Sehr geehrte Damen und Herren,
vielleicht erinnern Sie sich noch an August Richard, genannt „Gustl“ Lang. Gustl Lang war einst, in der großen Zeit der CSU, zunächst bayerischer Justizminister im Kabinett von Franz Josef Strauß, dann dessen Innenminister; und nach dem Tod von Strauß wurde Gustl Lang Wirtschaftsminister im Kabinett des Ministerpräsidenten Max Streibl. Dieser gewichtige Politiker der CSU spielt eine gewisse Rolle in meinem ersten Leben als Richter und Staatsanwalt; er spielt auch eine kleine Rolle in meinem zweiten Leben als Journalist. Davon möchte ich eingangs erzählen, aus gegebenem Anlass, der mit dem Asyl-, Ausländer- und Migrationsrecht zu tun hat.
Die zweite Begegnung
In meinem ersten Leben hat Gustl Lang, nachdem ich fast drei Jahre als „Richter auf Probe“ und ein paar Wochen als Staatsanwalt hinter mir hatte, die Ernennungsurkunde unterschrieben. „Im Namen des Freistaats Bayern berufe ich den Staatsanwalt Dr. Heribert Prantl mit Wirkung vom 1. Juli 1985 ins Beamtenverhältnis auf Lebenszeit“, stand darauf. Unterschrift: „August R. Lang, Staatsminister der Justiz.“ Ein paar gute, lehrreiche und spannende Jahre später habe ich mich aus dieser Lebenszeit verabschiedet und bin Journalist geworden. Und da begegnete mir Gustl Lang ein zweites Mal, diesmal in einer recht überraschenden Weise. Genauer gesagt war es keine Begegnung, es war ein Telefonat. Ich war Chef der innenpolitischen Redaktion der SZ geworden und Gustl Lang war nicht mehr Minister, sondern wieder Rechtsanwalt in seiner Kanzlei zu Weiden in der Oberpfalz.
Vom Saulus zum Paulus
In dieser Eigenschaft hatte ich ihn am Telefon. Er bat um publizistische Unterstützung für einen Mandanten, der abgeschoben werden sollte. Wir diskutierten seinen Fall, und der konservative Ex-Minister redete sich in Rage. Es sei ja, so knurrte und brummte er in dem mir sehr vertrauten oberpfälzischen Sound, wirklich furchtbar, „was für einen unglaublichen und herzlosen Schmarrn“ man da in seiner politischen Zeit in die Gesetze geschrieben habe.
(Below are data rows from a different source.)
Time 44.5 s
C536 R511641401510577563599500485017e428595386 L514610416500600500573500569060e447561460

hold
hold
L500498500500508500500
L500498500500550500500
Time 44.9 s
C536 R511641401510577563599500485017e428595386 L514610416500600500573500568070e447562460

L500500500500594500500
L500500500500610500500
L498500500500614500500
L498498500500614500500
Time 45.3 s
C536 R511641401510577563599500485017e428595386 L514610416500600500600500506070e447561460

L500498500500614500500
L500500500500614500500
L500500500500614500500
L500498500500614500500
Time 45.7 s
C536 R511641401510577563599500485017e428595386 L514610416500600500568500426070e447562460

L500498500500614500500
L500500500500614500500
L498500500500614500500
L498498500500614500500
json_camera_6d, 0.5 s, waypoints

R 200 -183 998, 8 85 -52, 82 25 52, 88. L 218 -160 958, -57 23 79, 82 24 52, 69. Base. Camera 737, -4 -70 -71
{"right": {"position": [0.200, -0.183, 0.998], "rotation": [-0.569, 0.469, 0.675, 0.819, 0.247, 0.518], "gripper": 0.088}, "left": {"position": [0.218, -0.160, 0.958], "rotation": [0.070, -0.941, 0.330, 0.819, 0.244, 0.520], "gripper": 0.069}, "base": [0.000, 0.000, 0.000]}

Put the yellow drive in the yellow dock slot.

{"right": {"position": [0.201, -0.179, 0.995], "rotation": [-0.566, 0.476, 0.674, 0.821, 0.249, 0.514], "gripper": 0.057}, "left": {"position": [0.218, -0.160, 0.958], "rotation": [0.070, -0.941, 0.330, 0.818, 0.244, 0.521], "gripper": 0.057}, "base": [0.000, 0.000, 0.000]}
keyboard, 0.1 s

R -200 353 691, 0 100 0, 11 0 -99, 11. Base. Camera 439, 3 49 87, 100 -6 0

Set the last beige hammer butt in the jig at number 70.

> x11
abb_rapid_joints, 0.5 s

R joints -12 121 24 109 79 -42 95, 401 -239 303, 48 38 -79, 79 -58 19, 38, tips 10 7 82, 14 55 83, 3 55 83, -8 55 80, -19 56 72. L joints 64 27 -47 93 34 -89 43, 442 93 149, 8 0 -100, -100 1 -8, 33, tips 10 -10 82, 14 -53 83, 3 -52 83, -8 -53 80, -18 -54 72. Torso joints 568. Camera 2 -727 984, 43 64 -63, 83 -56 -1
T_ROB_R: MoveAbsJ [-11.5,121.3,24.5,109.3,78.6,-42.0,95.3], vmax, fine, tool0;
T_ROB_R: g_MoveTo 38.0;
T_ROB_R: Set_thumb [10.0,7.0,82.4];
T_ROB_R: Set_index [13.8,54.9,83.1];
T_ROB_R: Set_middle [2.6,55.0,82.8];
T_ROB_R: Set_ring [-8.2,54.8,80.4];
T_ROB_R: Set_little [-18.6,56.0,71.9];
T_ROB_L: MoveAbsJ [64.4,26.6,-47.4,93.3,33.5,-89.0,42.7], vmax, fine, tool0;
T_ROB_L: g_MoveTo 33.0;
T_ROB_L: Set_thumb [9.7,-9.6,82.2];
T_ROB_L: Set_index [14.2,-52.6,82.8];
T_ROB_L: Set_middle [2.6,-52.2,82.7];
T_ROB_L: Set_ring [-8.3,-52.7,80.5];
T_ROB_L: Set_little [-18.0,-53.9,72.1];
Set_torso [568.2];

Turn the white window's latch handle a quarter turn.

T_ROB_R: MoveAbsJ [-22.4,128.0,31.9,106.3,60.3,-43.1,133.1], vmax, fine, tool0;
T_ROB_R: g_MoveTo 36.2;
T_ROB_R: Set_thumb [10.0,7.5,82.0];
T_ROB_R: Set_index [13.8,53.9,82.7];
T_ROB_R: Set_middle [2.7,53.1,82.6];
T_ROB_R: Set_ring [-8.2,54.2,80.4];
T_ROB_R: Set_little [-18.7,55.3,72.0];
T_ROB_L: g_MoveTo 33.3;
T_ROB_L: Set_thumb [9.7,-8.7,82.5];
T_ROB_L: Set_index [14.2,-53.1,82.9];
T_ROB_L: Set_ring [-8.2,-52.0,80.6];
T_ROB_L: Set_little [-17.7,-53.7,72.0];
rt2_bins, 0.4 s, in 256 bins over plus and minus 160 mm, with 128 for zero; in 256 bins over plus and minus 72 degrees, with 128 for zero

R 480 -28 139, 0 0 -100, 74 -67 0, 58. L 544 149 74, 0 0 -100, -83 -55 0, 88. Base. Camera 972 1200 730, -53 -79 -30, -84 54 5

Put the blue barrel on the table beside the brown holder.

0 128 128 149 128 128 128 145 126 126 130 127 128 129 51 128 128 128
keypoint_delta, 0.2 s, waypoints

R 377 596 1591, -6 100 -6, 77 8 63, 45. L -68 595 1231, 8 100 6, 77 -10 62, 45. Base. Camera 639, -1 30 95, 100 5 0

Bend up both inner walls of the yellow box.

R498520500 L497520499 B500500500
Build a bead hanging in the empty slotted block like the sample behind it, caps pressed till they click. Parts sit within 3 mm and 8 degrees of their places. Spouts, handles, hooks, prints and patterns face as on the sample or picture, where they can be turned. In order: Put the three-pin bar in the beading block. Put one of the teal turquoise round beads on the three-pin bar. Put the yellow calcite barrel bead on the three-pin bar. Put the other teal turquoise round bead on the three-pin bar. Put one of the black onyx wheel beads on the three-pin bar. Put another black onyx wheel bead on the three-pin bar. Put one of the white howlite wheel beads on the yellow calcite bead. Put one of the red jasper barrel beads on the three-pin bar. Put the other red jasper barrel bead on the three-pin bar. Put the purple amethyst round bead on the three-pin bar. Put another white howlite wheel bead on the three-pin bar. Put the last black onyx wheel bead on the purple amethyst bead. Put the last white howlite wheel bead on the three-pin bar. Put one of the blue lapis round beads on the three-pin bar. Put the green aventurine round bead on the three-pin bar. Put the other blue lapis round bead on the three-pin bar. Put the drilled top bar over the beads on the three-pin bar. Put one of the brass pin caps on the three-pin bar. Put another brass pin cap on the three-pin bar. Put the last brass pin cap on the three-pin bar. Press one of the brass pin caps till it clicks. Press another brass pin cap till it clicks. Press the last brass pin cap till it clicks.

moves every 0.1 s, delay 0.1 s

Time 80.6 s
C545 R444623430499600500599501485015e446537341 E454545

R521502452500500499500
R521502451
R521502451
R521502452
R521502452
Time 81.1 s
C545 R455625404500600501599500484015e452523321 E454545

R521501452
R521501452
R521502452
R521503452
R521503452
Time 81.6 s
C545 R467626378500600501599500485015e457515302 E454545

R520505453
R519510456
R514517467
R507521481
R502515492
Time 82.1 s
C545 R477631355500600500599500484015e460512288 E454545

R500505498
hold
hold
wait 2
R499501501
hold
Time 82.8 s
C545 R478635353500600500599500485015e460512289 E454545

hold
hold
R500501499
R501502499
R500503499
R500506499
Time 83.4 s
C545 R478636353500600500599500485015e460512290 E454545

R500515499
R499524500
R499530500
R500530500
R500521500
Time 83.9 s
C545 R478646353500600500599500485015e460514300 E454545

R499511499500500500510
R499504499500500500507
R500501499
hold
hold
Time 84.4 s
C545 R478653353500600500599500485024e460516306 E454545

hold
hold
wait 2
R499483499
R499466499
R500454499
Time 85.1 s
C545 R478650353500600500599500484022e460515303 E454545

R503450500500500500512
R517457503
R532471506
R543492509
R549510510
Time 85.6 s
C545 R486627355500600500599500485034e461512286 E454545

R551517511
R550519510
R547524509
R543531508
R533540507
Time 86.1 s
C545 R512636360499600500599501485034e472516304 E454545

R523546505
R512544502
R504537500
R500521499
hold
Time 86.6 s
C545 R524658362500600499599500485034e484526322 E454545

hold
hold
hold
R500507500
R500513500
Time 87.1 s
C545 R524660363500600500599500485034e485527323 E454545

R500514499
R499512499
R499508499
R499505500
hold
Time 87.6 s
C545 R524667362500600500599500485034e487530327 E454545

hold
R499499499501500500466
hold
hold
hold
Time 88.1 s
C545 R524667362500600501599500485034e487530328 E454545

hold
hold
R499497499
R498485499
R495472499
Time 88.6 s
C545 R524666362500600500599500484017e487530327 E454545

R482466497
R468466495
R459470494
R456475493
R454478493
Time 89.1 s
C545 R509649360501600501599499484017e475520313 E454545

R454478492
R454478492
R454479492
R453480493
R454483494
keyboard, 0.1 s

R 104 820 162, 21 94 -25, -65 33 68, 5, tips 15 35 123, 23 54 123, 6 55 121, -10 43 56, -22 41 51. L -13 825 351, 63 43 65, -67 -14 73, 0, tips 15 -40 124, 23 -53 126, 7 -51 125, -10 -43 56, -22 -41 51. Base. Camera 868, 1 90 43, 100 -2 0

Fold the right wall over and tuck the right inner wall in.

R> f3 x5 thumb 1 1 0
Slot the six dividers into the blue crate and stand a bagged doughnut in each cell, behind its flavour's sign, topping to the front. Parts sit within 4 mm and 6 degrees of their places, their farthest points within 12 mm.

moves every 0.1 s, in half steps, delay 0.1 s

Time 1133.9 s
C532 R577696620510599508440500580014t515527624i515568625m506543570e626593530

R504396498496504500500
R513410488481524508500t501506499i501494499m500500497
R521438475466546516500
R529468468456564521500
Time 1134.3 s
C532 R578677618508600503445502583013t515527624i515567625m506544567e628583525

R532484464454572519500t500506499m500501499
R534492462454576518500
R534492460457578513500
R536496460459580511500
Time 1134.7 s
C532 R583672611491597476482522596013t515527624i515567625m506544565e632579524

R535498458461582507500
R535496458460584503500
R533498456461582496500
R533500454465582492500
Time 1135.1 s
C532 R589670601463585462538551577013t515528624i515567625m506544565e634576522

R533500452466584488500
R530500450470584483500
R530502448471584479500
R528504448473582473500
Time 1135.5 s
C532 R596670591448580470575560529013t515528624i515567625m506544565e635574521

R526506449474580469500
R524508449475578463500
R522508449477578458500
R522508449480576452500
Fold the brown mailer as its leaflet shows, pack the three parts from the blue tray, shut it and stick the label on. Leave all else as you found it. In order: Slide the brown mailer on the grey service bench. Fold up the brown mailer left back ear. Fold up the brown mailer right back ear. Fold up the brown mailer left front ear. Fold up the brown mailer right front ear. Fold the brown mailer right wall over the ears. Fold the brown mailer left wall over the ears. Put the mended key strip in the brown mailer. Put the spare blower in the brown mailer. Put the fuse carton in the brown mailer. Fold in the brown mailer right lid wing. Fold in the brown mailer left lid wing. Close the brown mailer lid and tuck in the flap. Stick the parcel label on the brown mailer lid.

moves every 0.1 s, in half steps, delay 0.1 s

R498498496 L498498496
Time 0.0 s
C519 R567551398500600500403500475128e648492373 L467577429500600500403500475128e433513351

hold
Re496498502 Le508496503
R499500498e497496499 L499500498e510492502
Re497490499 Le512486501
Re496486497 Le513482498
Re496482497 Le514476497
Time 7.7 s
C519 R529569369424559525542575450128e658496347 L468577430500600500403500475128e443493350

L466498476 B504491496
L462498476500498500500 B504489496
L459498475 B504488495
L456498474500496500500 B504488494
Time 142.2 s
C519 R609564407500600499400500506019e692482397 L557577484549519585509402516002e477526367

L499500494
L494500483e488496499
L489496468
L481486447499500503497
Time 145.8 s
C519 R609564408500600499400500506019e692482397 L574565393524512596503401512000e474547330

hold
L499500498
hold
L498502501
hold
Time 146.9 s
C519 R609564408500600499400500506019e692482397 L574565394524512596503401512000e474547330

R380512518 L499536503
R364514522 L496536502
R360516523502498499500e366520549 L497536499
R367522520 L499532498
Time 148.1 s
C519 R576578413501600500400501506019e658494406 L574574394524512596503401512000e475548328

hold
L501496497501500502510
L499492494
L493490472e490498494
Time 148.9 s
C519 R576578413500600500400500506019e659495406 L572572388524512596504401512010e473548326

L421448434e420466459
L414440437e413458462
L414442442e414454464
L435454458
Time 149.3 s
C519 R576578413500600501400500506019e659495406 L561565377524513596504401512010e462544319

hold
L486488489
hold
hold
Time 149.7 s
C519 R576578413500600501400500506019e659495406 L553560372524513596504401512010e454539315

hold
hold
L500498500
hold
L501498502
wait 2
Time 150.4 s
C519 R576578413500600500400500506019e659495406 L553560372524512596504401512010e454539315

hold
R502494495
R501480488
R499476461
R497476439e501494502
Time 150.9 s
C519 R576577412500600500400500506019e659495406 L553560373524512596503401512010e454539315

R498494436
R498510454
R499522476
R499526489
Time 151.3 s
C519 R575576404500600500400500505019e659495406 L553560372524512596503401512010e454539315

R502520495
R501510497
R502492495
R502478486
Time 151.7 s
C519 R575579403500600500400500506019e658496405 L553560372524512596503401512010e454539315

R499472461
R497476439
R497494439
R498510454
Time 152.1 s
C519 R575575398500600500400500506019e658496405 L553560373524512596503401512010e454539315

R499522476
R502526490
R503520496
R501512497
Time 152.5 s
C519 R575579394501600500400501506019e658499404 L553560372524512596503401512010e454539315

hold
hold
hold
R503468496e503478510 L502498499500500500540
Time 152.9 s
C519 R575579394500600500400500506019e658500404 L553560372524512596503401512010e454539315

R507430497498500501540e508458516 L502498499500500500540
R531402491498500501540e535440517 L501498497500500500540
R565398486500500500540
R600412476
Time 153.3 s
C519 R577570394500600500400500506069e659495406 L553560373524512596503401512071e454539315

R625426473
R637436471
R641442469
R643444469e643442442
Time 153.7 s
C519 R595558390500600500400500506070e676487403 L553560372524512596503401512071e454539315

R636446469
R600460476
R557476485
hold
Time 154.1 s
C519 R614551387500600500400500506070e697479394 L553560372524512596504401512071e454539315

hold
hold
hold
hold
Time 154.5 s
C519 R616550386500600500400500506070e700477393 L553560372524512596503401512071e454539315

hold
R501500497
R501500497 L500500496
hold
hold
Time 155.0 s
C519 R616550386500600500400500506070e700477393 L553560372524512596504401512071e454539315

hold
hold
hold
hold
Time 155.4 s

Dieses Bekenntnis nun war schon etwas Besonderes: Aus dem Saulus war ein Paulus geworden. Gustl Lang, ehemaliger politischer Hardliner, warb als Rechtsanwalt nicht nur bei Journalisten, sondern auch bei seinen Parteifreunden darum, die oft ziemlich erbarmungslosen Mechanismen des deutschen Ausländer- und Asylrechts zu ändern. Aber um da Erfolg zu haben, hätte er wohl alt wie Methusalem werden müssen; Lang ist 2004, 75-jährig, gestorben.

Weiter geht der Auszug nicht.